The reserves were equal to about 111 per cent of GDP as at the third quarter, he said. Mr Wong added that it would be “inefficient” for MAS to hold on to official foreign reserves (OFR) beyond its needs, “because returns on the OFR will be limited by MAS’ relatively safer and more liquid investment posture”.

He said the move, part of the MAS’ longstanding practice of transferring what it considers excess foreign reserves to GIC, would boost contributions to the Government since GIC has a higher-return seeking portfolio than the central bank. The investor has posted an annualised 20-year rate of return of 4.3 per cent after inflation.

The move is likely to further amplify GIC’s already wide reach and investing power because, unlike most peers, its mandate is to invest almost entirely overseas. In 2021, the firm struck more deals than ever, in its 40th year of operations.

GIC does not disclose how much it manages, though research firm Global SWF estimates it ran about US$744 billion (S$1 trillion) as at March.
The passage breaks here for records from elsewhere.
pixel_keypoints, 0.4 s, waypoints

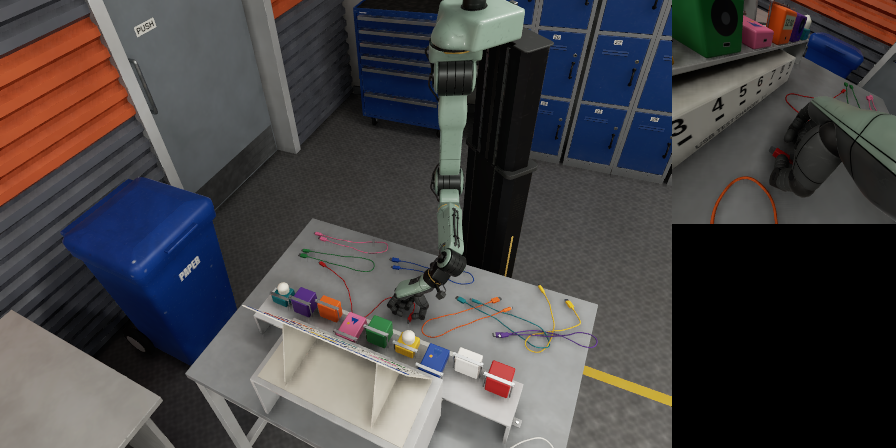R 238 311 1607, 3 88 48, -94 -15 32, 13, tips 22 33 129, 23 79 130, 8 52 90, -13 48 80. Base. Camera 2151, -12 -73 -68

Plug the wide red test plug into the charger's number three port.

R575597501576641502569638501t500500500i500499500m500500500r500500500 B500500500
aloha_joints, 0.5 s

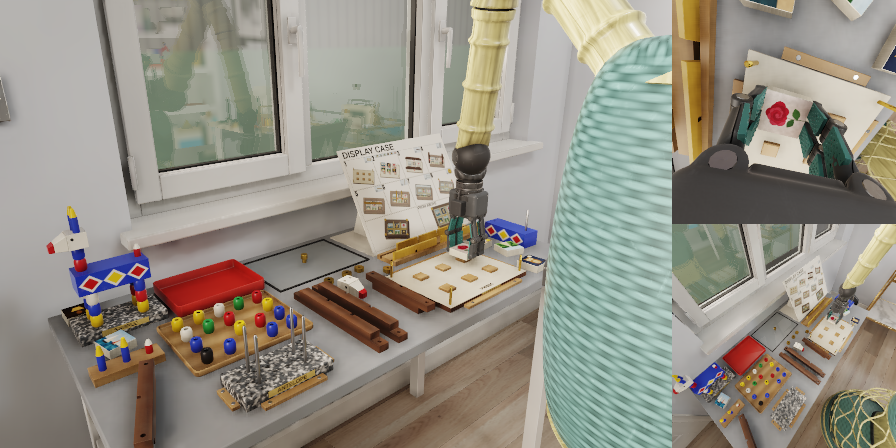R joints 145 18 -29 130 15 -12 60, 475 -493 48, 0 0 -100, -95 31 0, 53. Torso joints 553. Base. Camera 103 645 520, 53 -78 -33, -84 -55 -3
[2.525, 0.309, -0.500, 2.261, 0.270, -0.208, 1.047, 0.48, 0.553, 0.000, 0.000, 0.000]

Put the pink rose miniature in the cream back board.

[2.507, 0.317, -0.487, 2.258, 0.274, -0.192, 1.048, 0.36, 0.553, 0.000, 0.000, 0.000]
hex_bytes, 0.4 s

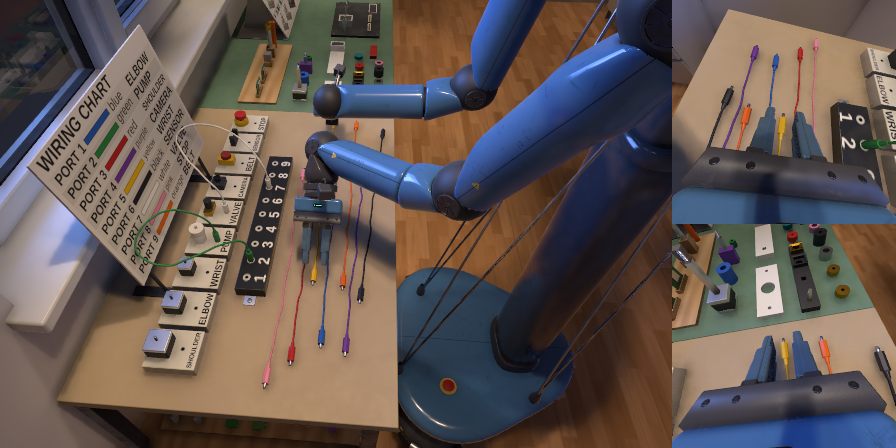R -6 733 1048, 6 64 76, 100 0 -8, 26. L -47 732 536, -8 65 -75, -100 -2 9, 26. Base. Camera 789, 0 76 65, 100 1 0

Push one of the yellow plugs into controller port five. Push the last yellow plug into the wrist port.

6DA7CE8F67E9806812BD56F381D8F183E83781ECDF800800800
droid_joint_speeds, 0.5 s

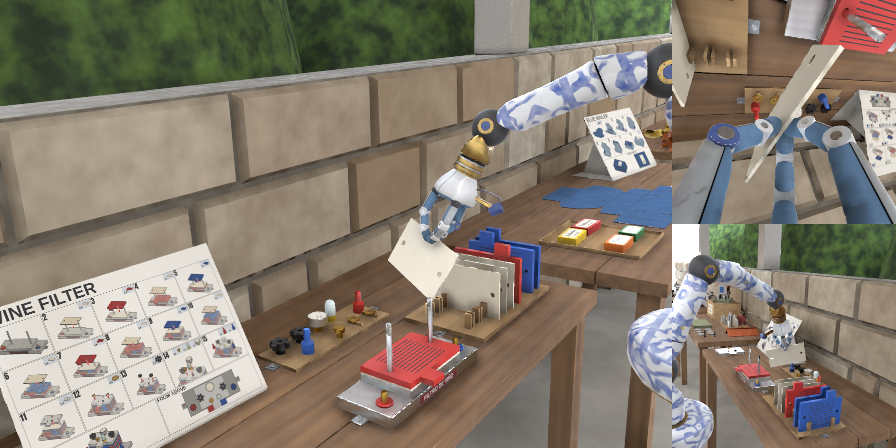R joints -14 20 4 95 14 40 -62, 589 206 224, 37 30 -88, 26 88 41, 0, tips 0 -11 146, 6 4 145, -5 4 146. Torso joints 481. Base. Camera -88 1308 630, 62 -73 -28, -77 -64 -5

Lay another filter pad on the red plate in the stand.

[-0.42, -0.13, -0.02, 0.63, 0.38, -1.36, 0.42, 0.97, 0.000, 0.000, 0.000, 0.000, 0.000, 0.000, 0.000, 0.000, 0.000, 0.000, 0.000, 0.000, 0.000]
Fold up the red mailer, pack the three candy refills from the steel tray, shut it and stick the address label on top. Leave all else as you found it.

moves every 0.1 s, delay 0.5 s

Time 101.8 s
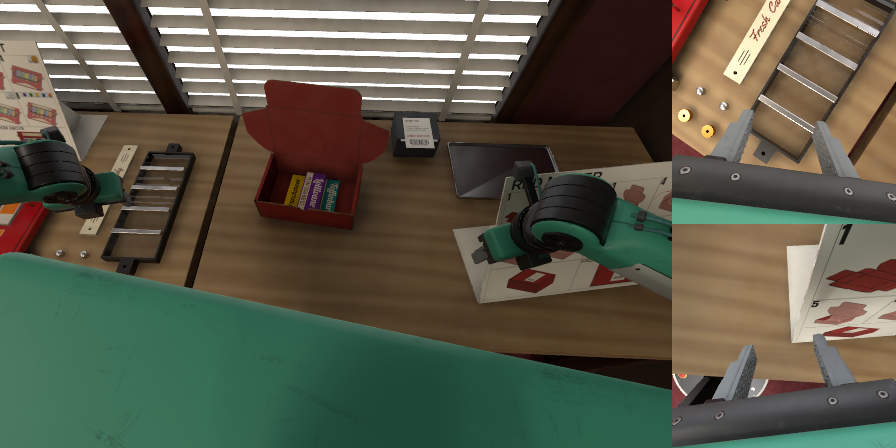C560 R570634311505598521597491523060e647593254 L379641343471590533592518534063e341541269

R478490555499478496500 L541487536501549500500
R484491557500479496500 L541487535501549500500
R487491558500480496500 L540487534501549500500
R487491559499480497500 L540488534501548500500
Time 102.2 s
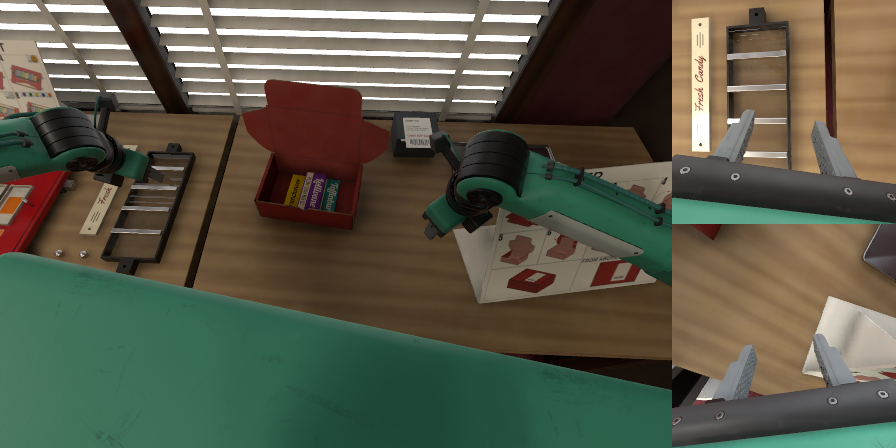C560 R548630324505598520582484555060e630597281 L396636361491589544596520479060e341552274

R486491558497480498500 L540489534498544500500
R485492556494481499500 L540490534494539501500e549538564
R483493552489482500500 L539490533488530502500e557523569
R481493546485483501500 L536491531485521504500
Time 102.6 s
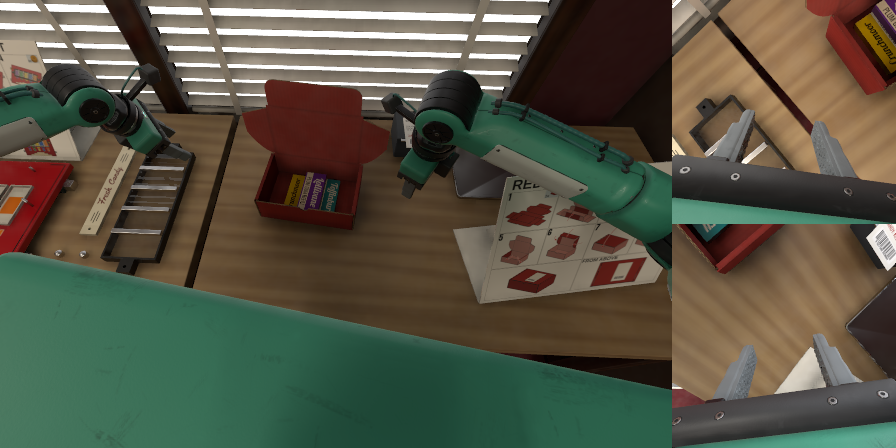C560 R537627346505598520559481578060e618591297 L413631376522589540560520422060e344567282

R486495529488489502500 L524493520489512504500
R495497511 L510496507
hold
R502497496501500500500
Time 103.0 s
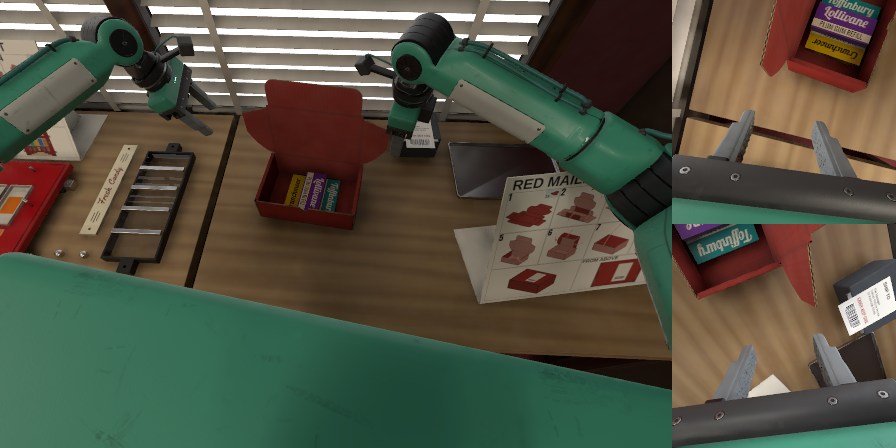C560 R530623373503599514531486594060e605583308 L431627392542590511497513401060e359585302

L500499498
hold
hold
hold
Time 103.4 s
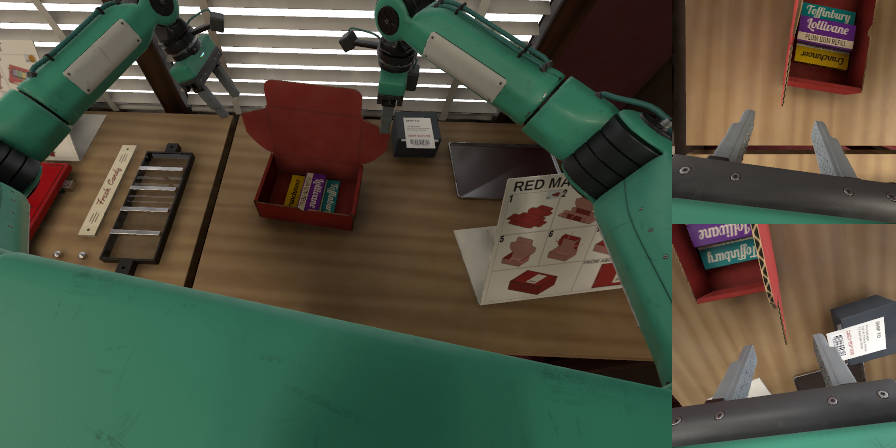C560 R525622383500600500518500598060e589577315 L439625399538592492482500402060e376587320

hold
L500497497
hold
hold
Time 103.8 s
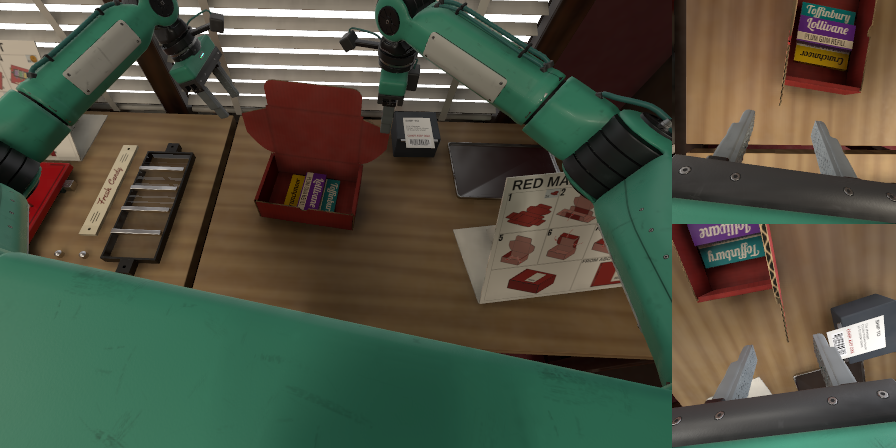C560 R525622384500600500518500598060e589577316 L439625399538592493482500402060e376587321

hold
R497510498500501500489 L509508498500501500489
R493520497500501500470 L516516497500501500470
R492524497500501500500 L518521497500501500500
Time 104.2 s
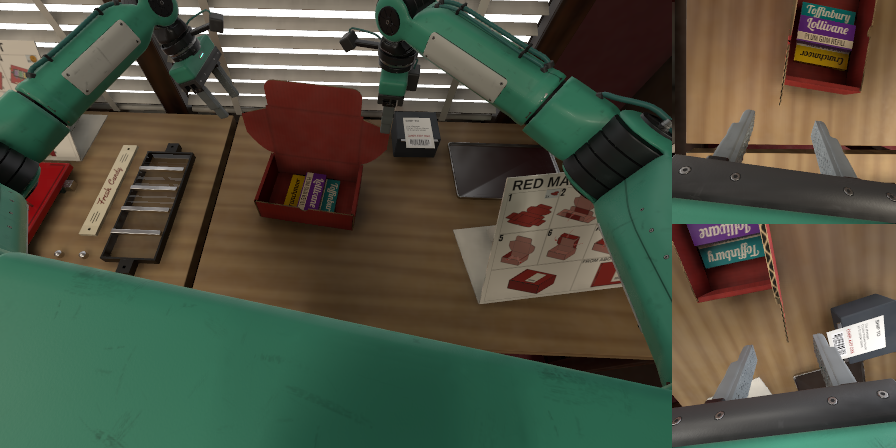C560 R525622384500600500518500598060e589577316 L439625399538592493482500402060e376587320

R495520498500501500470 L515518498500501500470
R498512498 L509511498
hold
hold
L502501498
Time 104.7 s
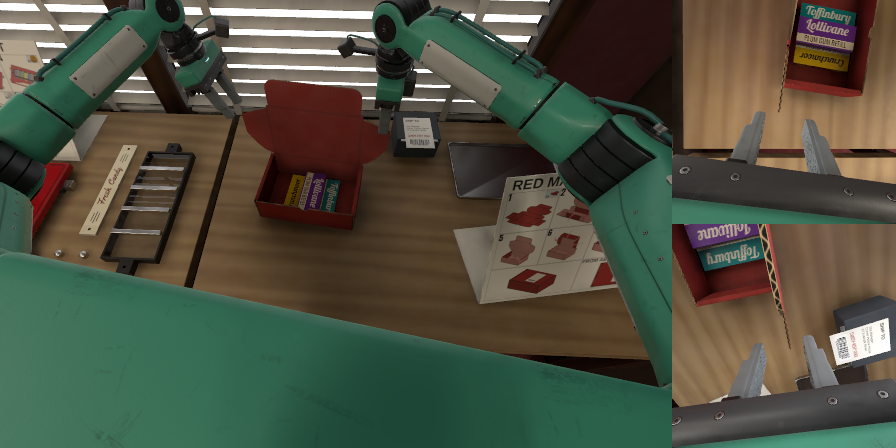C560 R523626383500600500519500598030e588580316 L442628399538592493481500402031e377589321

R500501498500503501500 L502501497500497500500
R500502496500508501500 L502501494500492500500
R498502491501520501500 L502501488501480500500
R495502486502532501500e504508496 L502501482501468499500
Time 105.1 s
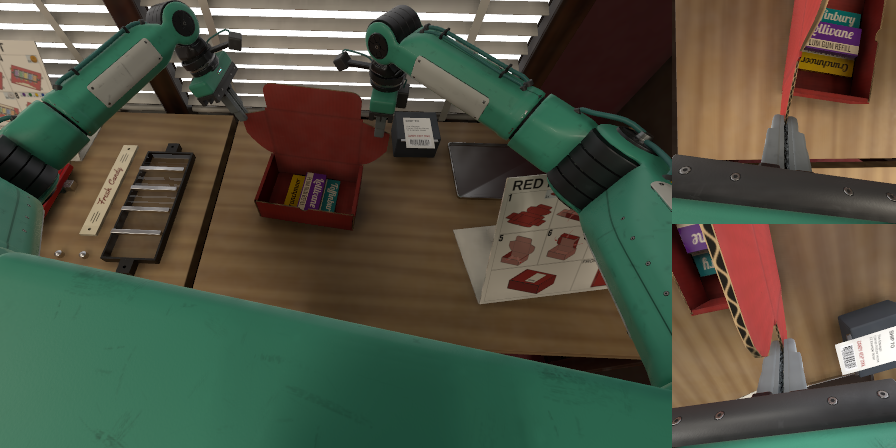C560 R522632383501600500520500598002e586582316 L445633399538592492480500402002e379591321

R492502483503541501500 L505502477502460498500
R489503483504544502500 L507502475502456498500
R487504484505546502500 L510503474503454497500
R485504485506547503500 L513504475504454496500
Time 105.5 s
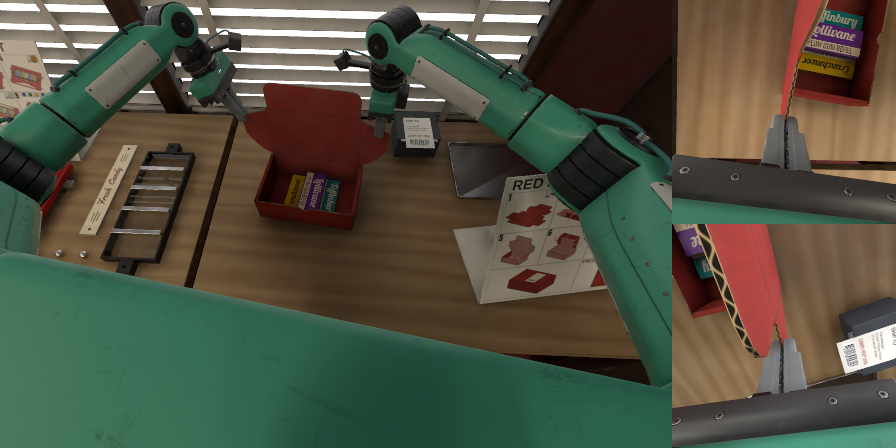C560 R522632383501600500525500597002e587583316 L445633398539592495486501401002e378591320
These transfers are likely to put downward pressure on Singapore-dollar rates and ease the trapped excess US dollar liquidity in Singapore’s banking system, according to a research note from Citigroup.

While the MAS was able to transfer funds before the amendment – $45 billion was given to GIC in 2019. Mr Wong said the moves had required a corresponding reduction in the Government’s local currency deposits at the central bank.

Deposits are not growing as quickly as reserves after Singapore ran budget deficits for two straight years to provide stimulus during the pandemic.

The legislative change is the latest in a string of measures taken by Singapore to boost revenue as it faces rising costs and macro-economic shifts that threaten to reduce its relevance in global travel and trade.

The 7 per cent goods and services tax could be raised as early as this year, and regulators are studying ways to implement a wealth tax.

The central bank uses foreign reserves for monetary policy purposes and to support financial stability.